Today was the first time since March that I've actually had the chance to sit in a church service. Between vacation and teaching Sunday school, my only real "church" for the past month or so has been the podcasts I listen to during my workouts (and to be honest I haven't worked out in a week...so that should tell you something right there). Thus lately I have felt pretty disconnected from God and honestly had mix feelings about going to church today. For the most part I truly do enjoy my church. My pastor is an excellent preacher and I know enough people to feel connected in some way. But, I always seem to struggle to actually get myself there. It's kinda like going to the gym for me.....I know I should go, I know once I get there I will be glad I went, but the getting myself there is the hard part. Anyway, I went and it was good.....until our pastor mentioned to "B" word. Now maybe you don't know what the "B" word is....No it's not what you're thinking, if you're thinking of a semi-curse word....for me the "B" word is baptism.
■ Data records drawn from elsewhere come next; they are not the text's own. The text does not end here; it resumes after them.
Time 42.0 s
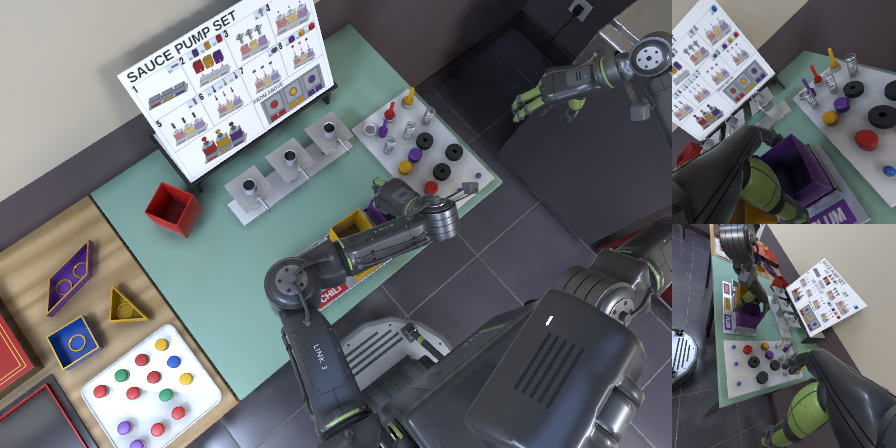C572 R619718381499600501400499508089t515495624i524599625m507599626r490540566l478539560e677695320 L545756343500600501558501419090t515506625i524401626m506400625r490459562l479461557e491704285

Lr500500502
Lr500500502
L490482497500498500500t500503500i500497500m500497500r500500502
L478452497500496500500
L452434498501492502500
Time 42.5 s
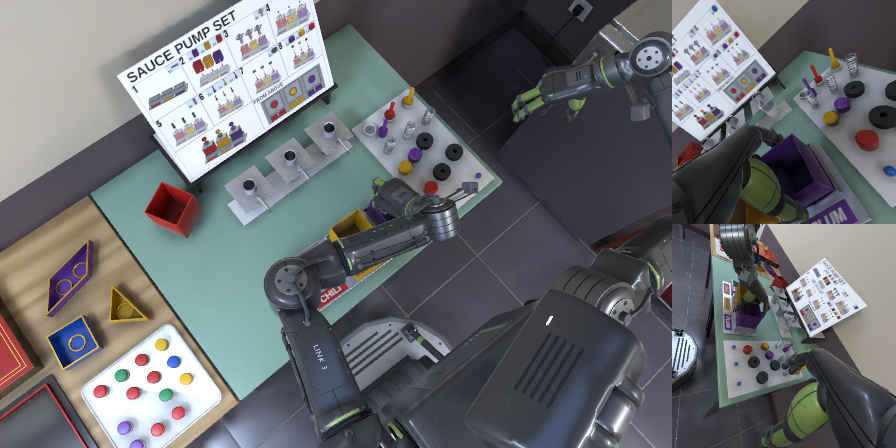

I don't know why but baptism has always been such a hard topic for me. I hate when it comes up in service because it seems no matter how much of a handle I think I have on the issue, it always blows up in my face the second anyone mentions the word. You see, I was baptized when I was 13 years old. I remember wearing the white robe, climbing into a church members pool, and I'm sure there are pictures somewhere of my former pastor dunking me in water. The only problem was/is...I didn't become a Christian until I was 14. For me, at the time, baptism was just something you did as sort of a rite of passage. All my friends were doing it and I knew my parents wanted me to do it....so I did it. Then a few years ago when I re-committed my life to Christ I started to feel really dirty about it....like somehow I had cheated God and myself out of this holy experience by not really understanding or even caring about why I had done it.
In recent years I've thought a lot about being baptized again...this time with meaning....but I always seem to find myself hung up on one thing or another. For a long while I couldn't entertain the idea of being baptized because I really didn't get the point of it. I remember going around asking a bunch of people why we get baptized and getting the same rhetorical response from ALL of them (That it's "an outward expression of what God is doing inwardly") and that kind of just pissed me off since I couldn't really understand the heart behind their words. And although I've now come to a more clearer understanding of what that means....that it's symbolizing your "death" (being buried in water) to sin and being made "alive" (coming out of the water) in Christ, that only brings up new questions for me. For instance, how can anyone justify claiming to be dead to sin in one symbolic moment, when before the day is over (or in my case the next hour even) they will sin again?! Isn't that like lying to God? And I know God sees the heart and that whether or not we are baptized we are called to live a life of holiness.....but how can I stand there in front of a crowd of witnesses and proclaim such a promise that I can't keep? And before anyone jumps all over me....I know my theology is off here. We are human and not perfect, only God is perfect and that's why He sent Jesus as our Savior to pay for our sin so that sin would no longer have a hold on us...but I can't seem to connect all the dots here in my mind.
Then there's the measly little problem of somebody else having to dunk you in the water. For one thing, I feel as if baptism should be a holy moment and moments like that you don't just want to share with anyone....you want those who love you and care for you the most standing by your side. So why is it that only pastors baptize people? I'm sure there is a logical reason for it that makes sense, but if I were honest it's definitely a hang up of mine. I often think, however sacrilegious as this may sound, that I would rather be baptized in a dunk tank then be dunked under water by someone who I don't feel completely comfortable around...and since none of my local friends are becoming ordained ministers any time soon...well you get the picture.
The thing is....I know eventually I will probably come around, figure out all my feelings on the matter and finally get baptized. And I know that when it does happen it will be in God's perfect timing......but until then....the "B" word will continue to haunt me.